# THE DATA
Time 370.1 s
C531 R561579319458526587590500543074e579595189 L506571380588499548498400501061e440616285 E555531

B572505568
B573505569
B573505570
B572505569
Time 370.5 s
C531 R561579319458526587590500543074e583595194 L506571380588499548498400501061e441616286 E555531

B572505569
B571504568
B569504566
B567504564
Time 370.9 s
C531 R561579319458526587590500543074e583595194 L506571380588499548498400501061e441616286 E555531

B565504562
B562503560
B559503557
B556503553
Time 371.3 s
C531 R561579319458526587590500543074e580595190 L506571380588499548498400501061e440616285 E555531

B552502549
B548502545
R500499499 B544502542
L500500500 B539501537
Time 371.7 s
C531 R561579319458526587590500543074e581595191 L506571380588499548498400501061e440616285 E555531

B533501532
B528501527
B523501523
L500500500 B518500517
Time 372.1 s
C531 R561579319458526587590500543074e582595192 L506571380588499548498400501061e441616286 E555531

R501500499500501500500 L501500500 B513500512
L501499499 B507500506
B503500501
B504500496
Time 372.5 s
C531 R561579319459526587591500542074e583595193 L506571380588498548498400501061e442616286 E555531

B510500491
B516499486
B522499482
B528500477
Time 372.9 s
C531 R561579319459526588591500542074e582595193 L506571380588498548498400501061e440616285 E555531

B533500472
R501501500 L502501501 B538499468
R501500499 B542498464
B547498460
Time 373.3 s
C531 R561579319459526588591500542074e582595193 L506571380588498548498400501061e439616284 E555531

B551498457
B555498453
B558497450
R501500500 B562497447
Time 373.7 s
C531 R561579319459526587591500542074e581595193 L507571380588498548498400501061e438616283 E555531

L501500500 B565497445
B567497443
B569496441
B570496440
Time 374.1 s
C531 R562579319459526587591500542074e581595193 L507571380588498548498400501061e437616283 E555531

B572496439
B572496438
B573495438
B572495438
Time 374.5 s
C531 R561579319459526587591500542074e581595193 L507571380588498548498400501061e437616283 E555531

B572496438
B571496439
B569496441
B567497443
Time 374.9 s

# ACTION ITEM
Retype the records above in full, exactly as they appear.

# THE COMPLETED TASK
Time 370.1 s
C531 R561579319458526587590500543074e579595189 L506571380588499548498400501061e440616285 E555531

B572505568
B573505569
B573505570
B572505569
Time 370.5 s
C531 R561579319458526587590500543074e583595194 L506571380588499548498400501061e441616286 E555531

B572505569
B571504568
B569504566
B567504564
Time 370.9 s
C531 R561579319458526587590500543074e583595194 L506571380588499548498400501061e441616286 E555531

B565504562
B562503560
B559503557
B556503553
Time 371.3 s
C531 R561579319458526587590500543074e580595190 L506571380588499548498400501061e440616285 E555531

B552502549
B548502545
R500499499 B544502542
L500500500 B539501537
Time 371.7 s
C531 R561579319458526587590500543074e581595191 L506571380588499548498400501061e440616285 E555531

B533501532
B528501527
B523501523
L500500500 B518500517
Time 372.1 s
C531 R561579319458526587590500543074e582595192 L506571380588499548498400501061e441616286 E555531

R501500499500501500500 L501500500 B513500512
L501499499 B507500506
B503500501
B504500496
Time 372.5 s
C531 R561579319459526587591500542074e583595193 L506571380588498548498400501061e442616286 E555531

B510500491
B516499486
B522499482
B528500477
Time 372.9 s
C531 R561579319459526588591500542074e582595193 L506571380588498548498400501061e440616285 E555531

B533500472
R501501500 L502501501 B538499468
R501500499 B542498464
B547498460
Time 373.3 s
C531 R561579319459526588591500542074e582595193 L506571380588498548498400501061e439616284 E555531

B551498457
B555498453
B558497450
R501500500 B562497447
Time 373.7 s
C531 R561579319459526587591500542074e581595193 L507571380588498548498400501061e438616283 E555531

L501500500 B565497445
B567497443
B569496441
B570496440
Time 374.1 s
C531 R562579319459526587591500542074e581595193 L507571380588498548498400501061e437616283 E555531

B572496439
B572496438
B573495438
B572495438
Time 374.5 s
C531 R561579319459526587591500542074e581595193 L507571380588498548498400501061e437616283 E555531

B572496438
B571496439
B569496441
B567497443
Time 374.9 s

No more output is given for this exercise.